Solid-state switches based on high electron mobility transistors (HEMT) can be fabricated with a variety of different semiconductor technologies, usually selected on the basis of performance requirements. Such solid-state switches have been used successfully as control devices for transmitter and receiver switching functions in various digital communications systems. In these systems, HEMTs can be used as the signal control element connecting the transmitter and receiver subsystems to the antenna. The choice of material is dictated by the material’s critical breakdown field, its saturation drift velocity and its thermal conductivity. GaAs has for a long time been considered the most important material for digital applications. GaAs- and InP-based HEMT switches offer high isolation, low insertion loss and high switching speed1 but are limited in power-handling capabilities due to their modest critical breakdown fields. As a promising high power alternative, the wide band-gap, AlGaN/GaN HEMT might be used for the realization of microwave control and amplification functions.2

In recent years, satellite communication systems employing digital modulation schemes, increased channel capacity, high transmit power and extremely low receiver sensitivity have put into question the linearity of passive components.3,4 Even very low level multi-tone intermodulation products generated by switches can seriously degrade the efficiency of a system. A high quality microwave switch is a key building block of a radio frequency transmitter. It is well known that if the transmitter amplifiers and attendant switching functions are not extremely linear, amplitude modulation (AM)-to-AM and AM-to-phase modulation (PM) conversion can cause serious deterioration of the bit error rate (BER) and an increase in inter-symbol interference (ISI). Deterioration in communication link performance is mainly related to nonlinear noise effects in the RF sections of transmitter and receiver systems. The effects of these sources of noise or interference are increased by the nonlinear behavior of the transmitter RF power amplifier and the transmit switch. The nonlinear behavior of the HEMT used in a control mode will cause the introduction of unwanted signals into the circuit, creating harmonic or intermodulation products that can adversely affect system performance. In the past five years, several groups have concentrated their efforts on small- and large-signal modeling of HEMT control devices.5–7 Modeling the distortion properties has received little attention. In this article, in addition to the comparison of the performance for control functions in high frequency circuits, especially for those applications requiring relatively high power-handling capabilities, the nonlinear distortion characteristics of switches based on three different technologies are discussed and related to the problem of optimizing RF transmitter linearity. The effects of temperature on the performances of GaAs- and GaN-based control devices are also presented. This is carried out by considering the insertion loss, isolation and broadband cut-off frequency over a wide temperature range.
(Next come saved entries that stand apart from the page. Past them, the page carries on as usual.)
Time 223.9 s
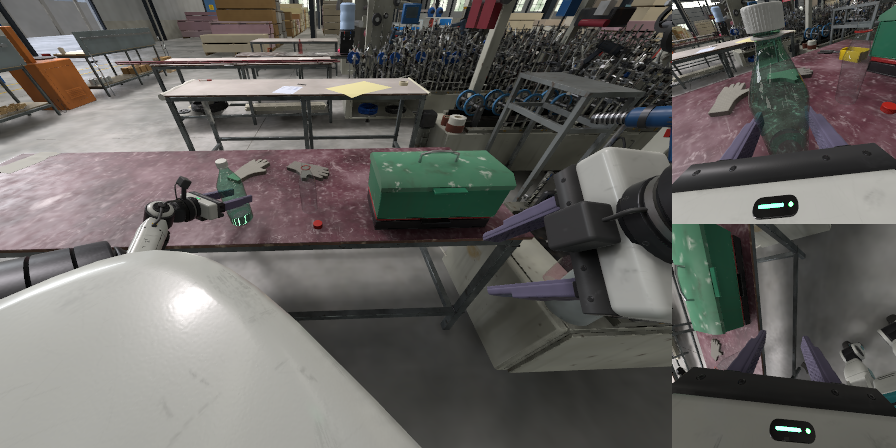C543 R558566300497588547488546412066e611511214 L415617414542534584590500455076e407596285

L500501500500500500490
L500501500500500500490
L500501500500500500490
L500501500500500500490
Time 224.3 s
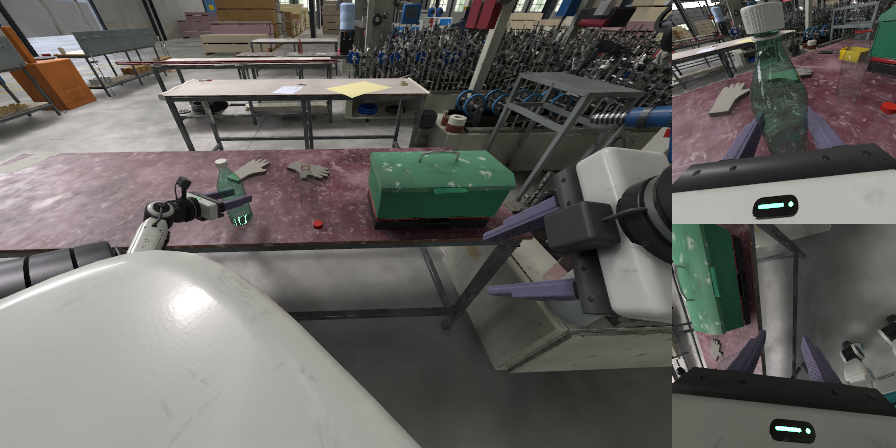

Switch Small-signal Characteristics

GaN is a wide band-gap semiconductor material with a high critical breakdown field, high saturation drift velocity and good thermal conductivity compared to GaAs and InP materials (see Table 1). It offers more than twice the band-gap energy of InP and GaAs materials, with more than three times the thermal conductivity of GaAs (implying much better power-handling capability). To evaluate the three semiconductor materials, a HEMT device structure was selected as optimum for high frequency switching and control functions.

The resistances and capacitances forming the HEMT equivalent circuit can be subdivided into two-state configurations. For most control applications and frequencies of most interest, the on-state impedance is primarily resistive, while in the off-state the impedance is primarily capacitive (see Figure 1). The modelled capacitances and resistances can be combined to form an equivalent circuit that would represent the two states of the HEMT control device. Note that the impedance in both states is estimated using the same techniques outlined in References 5, 6 and 7.

The key figures of merit of a switch include insertion loss, isolation and power-handling capability. The on-state resistance (RON) and off-state capacitance (COFF) are the dominant factors determining the switch insertion loss (IL) or isolation (ISO), depending on the HEMT connection to the transmission line. The insertion loss measures the high frequency power loss through an RF switch when it is turned on. The isolation characterizes the RF power attenuation when the switch is turned off.

These two important switch parameters may be written in the SPST shunt configuration as

where

ZC = characteristic impedance

In the series SPST configuration, the two important switch parameters are given by

Finally, both on-state resistance and off-state capacitance are the key equivalent circuit elements used in characterizing broadband HEMT switches.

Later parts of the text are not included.